Information forwarded to guix-patches <at> gnu.org:
bug#54723; Package guix-patches. (Sat, 09 Apr 2022 21:32:01 GMT) Full text and rfc822 format available.

Message #17 received at 54723 <at> debbugs.gnu.org (full text, mbox):

From: Guillaume Le Vaillant <glv <at> posteo.net>
To: Ludovic Courtès <ludo <at> gnu.org>
Cc: 54723 <at> debbugs.gnu.org
Subject: Re: bug#54723: [PATCH] Check URI when verifying narinfo validity.
Date: Sat, 09 Apr 2022 21:06:44 +0000
[Message part 1 (text/plain, inline)]
Ludovic Courtès <ludo <at> gnu.org> skribis:

> Hi,
>
> Guillaume Le Vaillant <glv <at> posteo.net> skribis:
>
>> However for one of them it looks like the guix-publish server got stuck
>> on the request for several minutes (the second attempt worked):
>>
>> wget http://192.168.0.22:8080/184b50qkcrkchc6dpwwcd7ypqb5yvrm3.narinfo
>> --2022-04-05 19:33:56--  http://192.168.0.22:8080/184b50qkcrkchc6dpwwcd7ypqb5yvrm3.narinfo
>> Connexion à 192.168.0.22:8080… connecté.
>> requête HTTP transmise, en attente de la réponse… Erreur de lecture (Connexion ré-initialisée par le correspondant) dans les en-têtes.
>> Nouvel essai.
>>
>> --2022-04-05 19:36:40--  (essai :  2)  http://192.168.0.22:8080/184b50qkcrkchc6dpwwcd7ypqb5yvrm3.narinfo
>> Connexion à 192.168.0.22:8080… connecté.
>> requête HTTP transmise, en attente de la réponse… 200 OK
>> Taille : 7428 (7,3K) [application/x-nix-narinfo]
>> Sauvegarde en : « 184b50qkcrkchc6dpwwcd7ypqb5yvrm3.narinfo »
>>
>> 184b50qkcrkchc6dpwwcd7ypqb5yvrm3.narinfo
>> 100%[=====================================================================================================>]
>> 7,25K --.-KB/s ds 0,02s
>>
>> 2022-04-05 19:36:40 (391 KB/s) — « 184b50qkcrkchc6dpwwcd7ypqb5yvrm3.narinfo » sauvegardé [7428/7428]
>>
>> Could that be the cause of the issue?
>
> Yes, it could be the issue.  Is there any clue as to why ‘guix publish’
> hung up first?  Something in its log maybe?
>
> Ludo’.

There are 2 errors that occur a lot in the guix-publish log files:

 - "In procedure fport_write: Broken pipe"
    It happens when trying to write to a socket apparently.
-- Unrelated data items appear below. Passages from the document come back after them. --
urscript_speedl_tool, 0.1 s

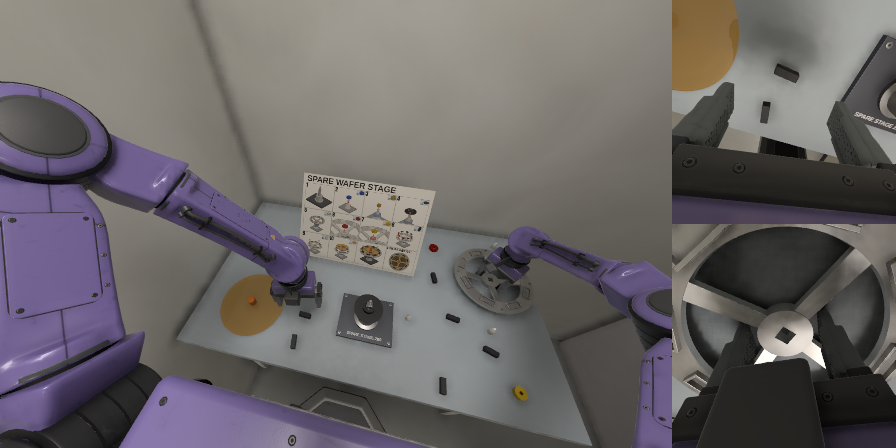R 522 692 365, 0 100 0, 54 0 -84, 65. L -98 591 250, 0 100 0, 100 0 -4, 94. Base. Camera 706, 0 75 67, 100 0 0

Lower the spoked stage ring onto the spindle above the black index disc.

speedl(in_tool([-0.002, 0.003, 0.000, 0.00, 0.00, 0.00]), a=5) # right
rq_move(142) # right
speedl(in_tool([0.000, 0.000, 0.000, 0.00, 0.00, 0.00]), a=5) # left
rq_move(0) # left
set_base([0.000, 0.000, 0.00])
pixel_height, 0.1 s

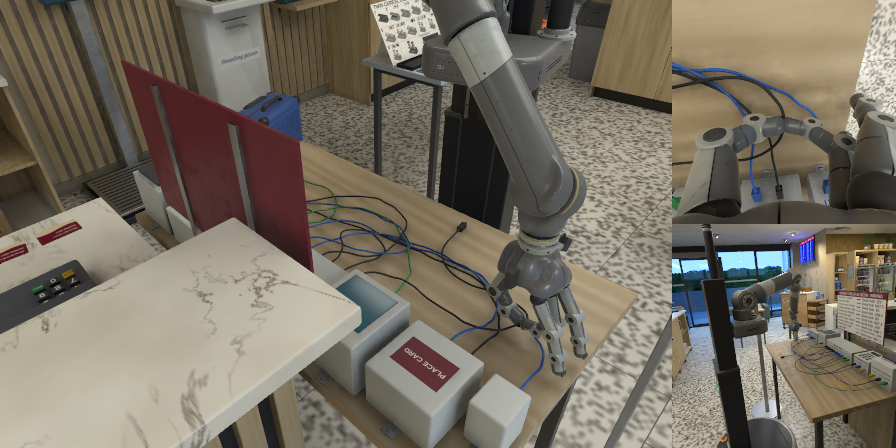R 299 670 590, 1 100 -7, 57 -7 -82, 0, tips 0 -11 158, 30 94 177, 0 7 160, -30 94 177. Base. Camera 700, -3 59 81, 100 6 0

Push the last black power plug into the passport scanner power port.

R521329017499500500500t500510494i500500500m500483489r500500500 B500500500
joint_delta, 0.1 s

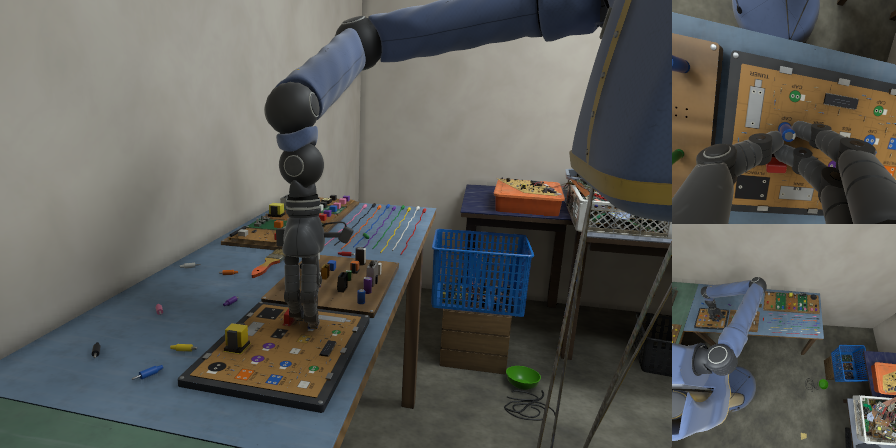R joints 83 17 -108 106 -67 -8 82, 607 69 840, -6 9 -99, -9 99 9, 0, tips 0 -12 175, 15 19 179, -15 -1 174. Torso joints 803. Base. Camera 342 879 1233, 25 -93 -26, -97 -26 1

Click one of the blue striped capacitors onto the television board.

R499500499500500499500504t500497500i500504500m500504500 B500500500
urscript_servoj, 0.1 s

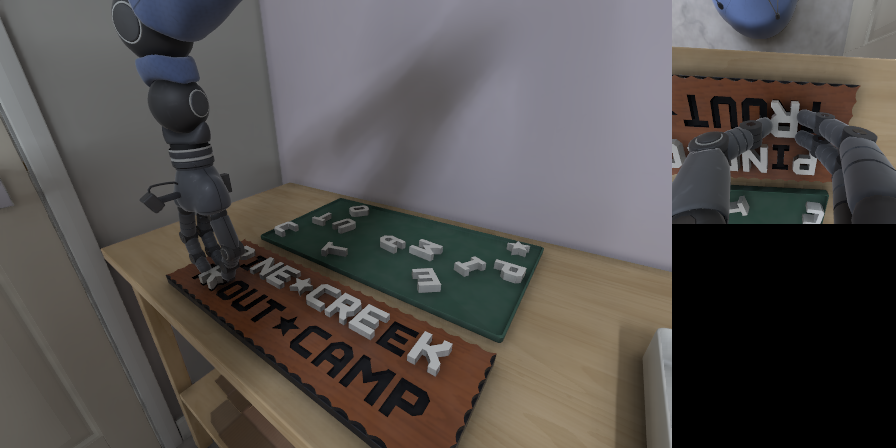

 - "In procedure sign: gcrypt: Cannot allocate memory"
    The machine has 64 GiB of RAM, of which at least 50 GiB is free, so
    gcrypt should have enough to make a signature...

Note: full log file with complete error messages in attachment.
[guix-publish.log.gz (application/octet-stream, attachment)]
[signature.asc (application/pgp-signature, inline)]

Information forwarded to guix-patches <at> gnu.org:
bug#54723; Package guix-patches. (Mon, 11 Apr 2022 14:12:02 GMT) Full text and rfc822 format available.

Message #20 received at 54723 <at> debbugs.gnu.org (full text, mbox):

From: Guillaume Le Vaillant <glv <at> posteo.net>
To: Ludovic Courtès <ludo <at> gnu.org>
Cc: 54723 <at> debbugs.gnu.org
Subject: Re: bug#54723: [PATCH] Check URI when verifying narinfo validity.
Date: Mon, 11 Apr 2022 13:31:31 +0000
[Message part 1 (text/plain, inline)]
Guillaume Le Vaillant <glv <at> posteo.net> skribis:

> There are 2 errors that occur a lot in the guix-publish log files:
>
>  - "In procedure fport_write: Broken pipe"
>     It happens when trying to write to a socket apparently.
>
>  - "In procedure sign: gcrypt: Cannot allocate memory"
>     The machine has 64 GiB of RAM, of which at least 50 GiB is free, so
>     gcrypt should have enough to make a signature...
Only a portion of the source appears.